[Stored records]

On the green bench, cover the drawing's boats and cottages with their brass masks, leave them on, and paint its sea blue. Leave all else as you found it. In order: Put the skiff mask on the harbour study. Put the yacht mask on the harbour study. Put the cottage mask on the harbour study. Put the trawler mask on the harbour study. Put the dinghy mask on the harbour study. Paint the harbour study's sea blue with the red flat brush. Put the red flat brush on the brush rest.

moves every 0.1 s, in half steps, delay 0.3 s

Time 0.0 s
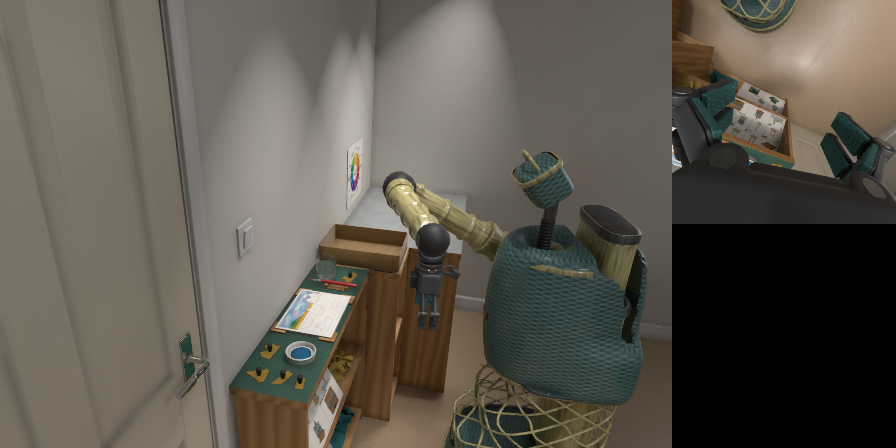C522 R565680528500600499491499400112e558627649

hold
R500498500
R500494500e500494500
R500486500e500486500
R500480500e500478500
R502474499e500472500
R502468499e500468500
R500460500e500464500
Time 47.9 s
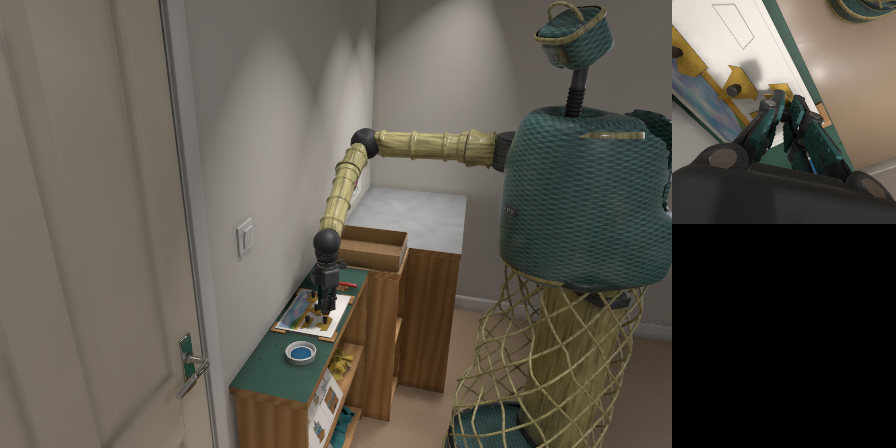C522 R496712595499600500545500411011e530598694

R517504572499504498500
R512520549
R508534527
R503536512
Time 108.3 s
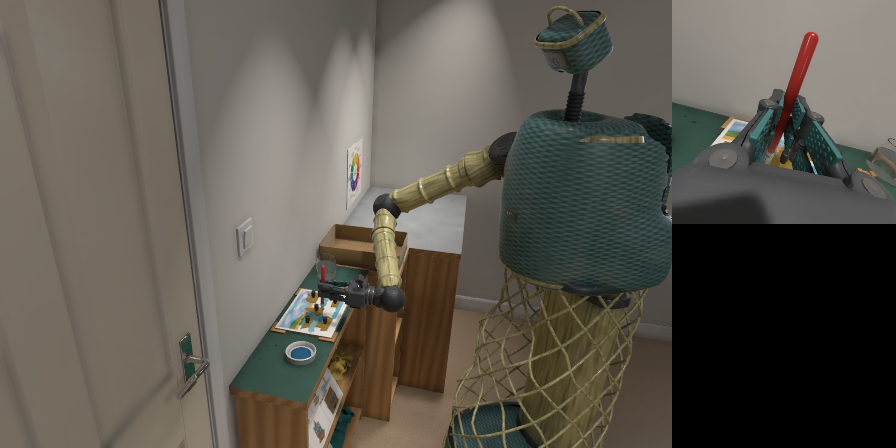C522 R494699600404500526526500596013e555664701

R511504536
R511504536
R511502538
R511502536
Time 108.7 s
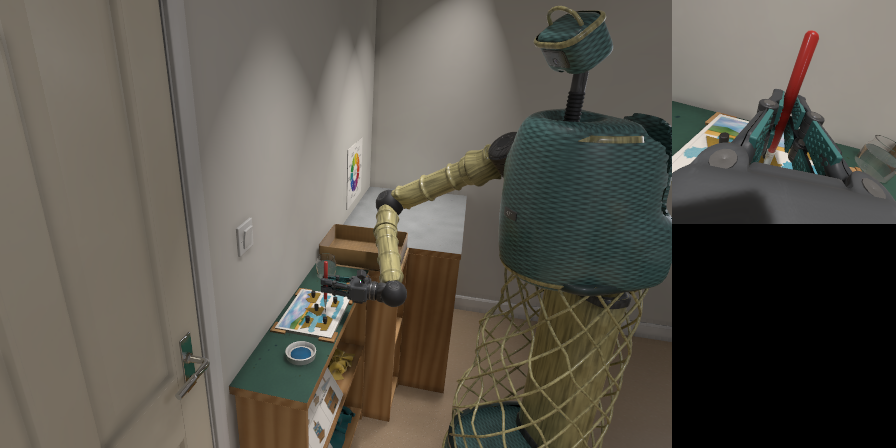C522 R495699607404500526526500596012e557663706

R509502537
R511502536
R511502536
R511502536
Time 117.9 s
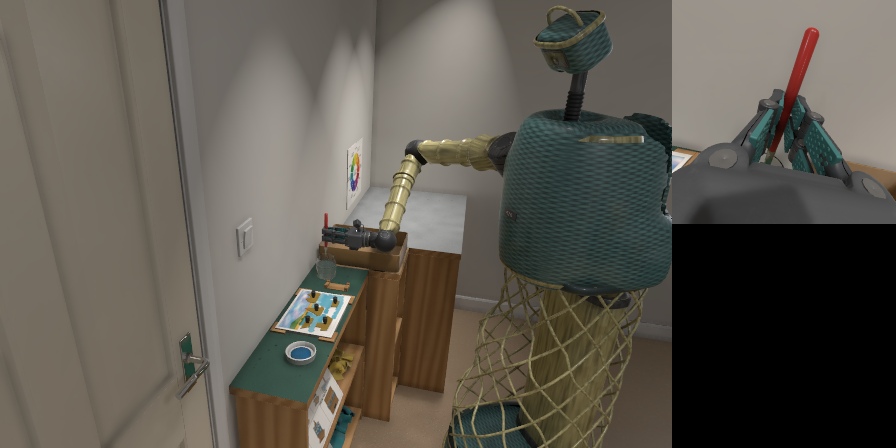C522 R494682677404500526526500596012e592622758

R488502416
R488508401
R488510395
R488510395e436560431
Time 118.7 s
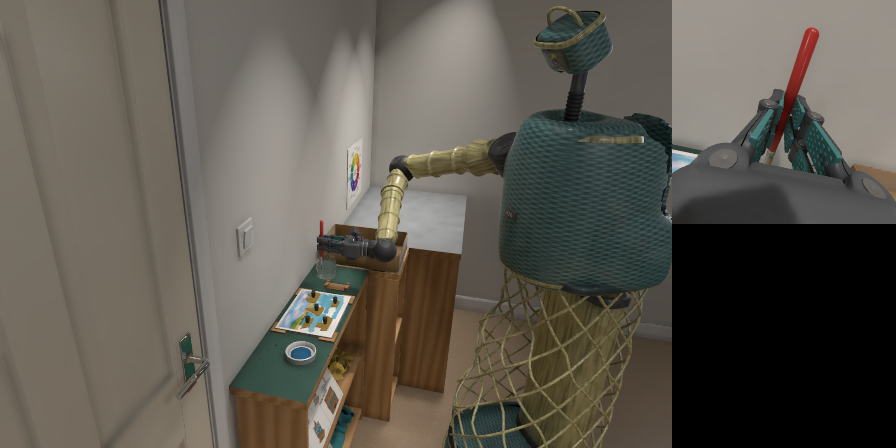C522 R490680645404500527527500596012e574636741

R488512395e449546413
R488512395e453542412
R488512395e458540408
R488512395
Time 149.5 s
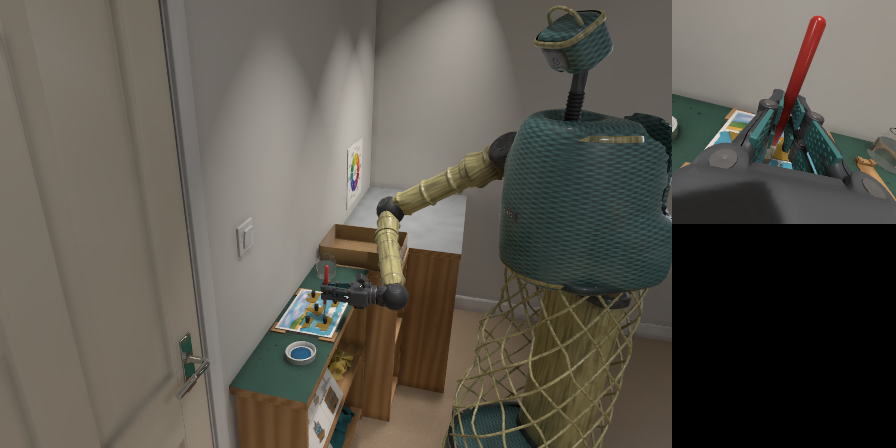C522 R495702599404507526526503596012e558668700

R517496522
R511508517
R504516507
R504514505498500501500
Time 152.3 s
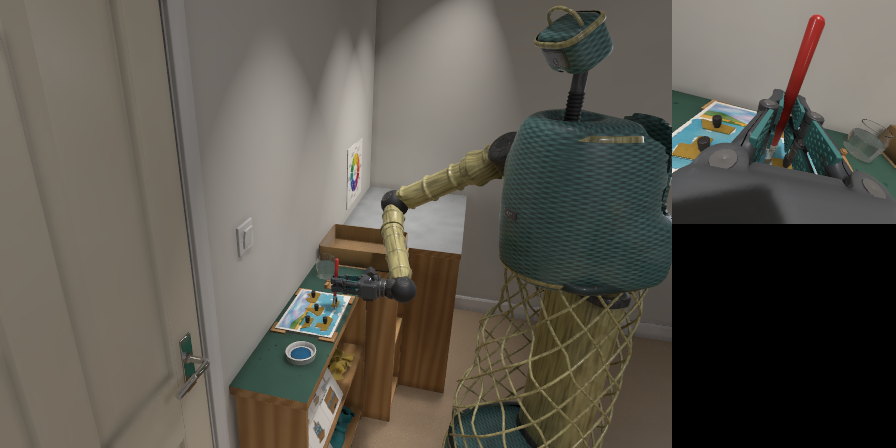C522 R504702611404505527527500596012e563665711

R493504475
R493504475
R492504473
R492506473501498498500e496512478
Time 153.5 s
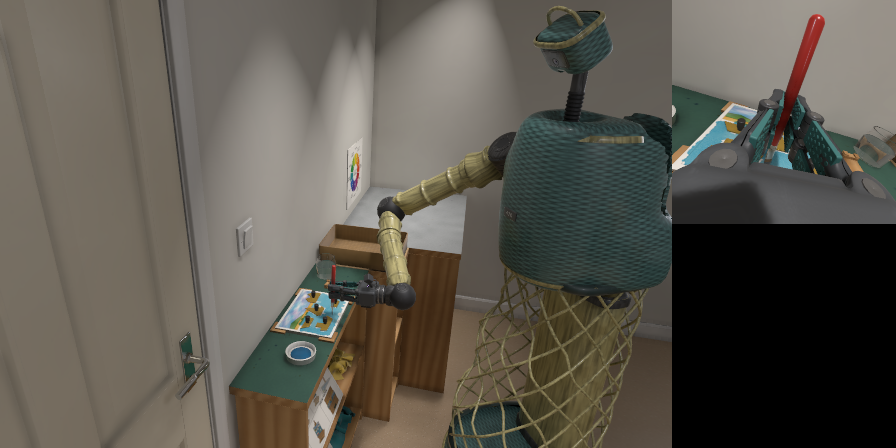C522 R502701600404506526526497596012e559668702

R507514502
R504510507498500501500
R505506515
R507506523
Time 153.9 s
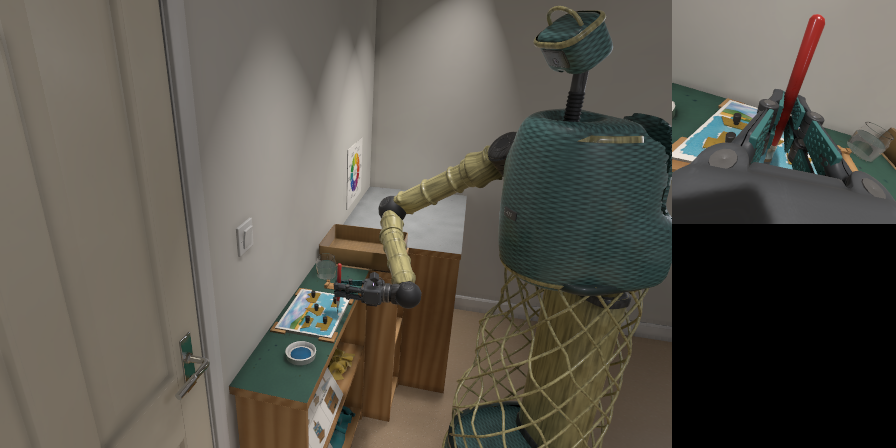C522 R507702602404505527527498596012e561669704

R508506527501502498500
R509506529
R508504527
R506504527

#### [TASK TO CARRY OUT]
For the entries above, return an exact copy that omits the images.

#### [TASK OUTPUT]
On the green bench, cover the drawing's boats and cottages with their brass masks, leave them on, and paint its sea blue. Leave all else as you found it. In order: Put the skiff mask on the harbour study. Put the yacht mask on the harbour study. Put the cottage mask on the harbour study. Put the trawler mask on the harbour study. Put the dinghy mask on the harbour study. Paint the harbour study's sea blue with the red flat brush. Put the red flat brush on the brush rest.

moves every 0.1 s, in half steps, delay 0.3 s

Time 0.0 s
C522 R565680528500600499491499400112e558627649

hold
R500498500
R500494500e500494500
R500486500e500486500
R500480500e500478500
R502474499e500472500
R502468499e500468500
R500460500e500464500
Time 47.9 s
C522 R496712595499600500545500411011e530598694

R517504572499504498500
R512520549
R508534527
R503536512
Time 108.3 s
C522 R494699600404500526526500596013e555664701

R511504536
R511504536
R511502538
R511502536
Time 108.7 s
C522 R495699607404500526526500596012e557663706

R509502537
R511502536
R511502536
R511502536
Time 117.9 s
C522 R494682677404500526526500596012e592622758

R488502416
R488508401
R488510395
R488510395e436560431
Time 118.7 s
C522 R490680645404500527527500596012e574636741

R488512395e449546413
R488512395e453542412
R488512395e458540408
R488512395
Time 149.5 s
C522 R495702599404507526526503596012e558668700

R517496522
R511508517
R504516507
R504514505498500501500
Time 152.3 s
C522 R504702611404505527527500596012e563665711

R493504475
R493504475
R492504473
R492506473501498498500e496512478
Time 153.5 s
C522 R502701600404506526526497596012e559668702

R507514502
R504510507498500501500
R505506515
R507506523
Time 153.9 s
C522 R507702602404505527527498596012e561669704

R508506527501502498500
R509506529
R508504527
R506504527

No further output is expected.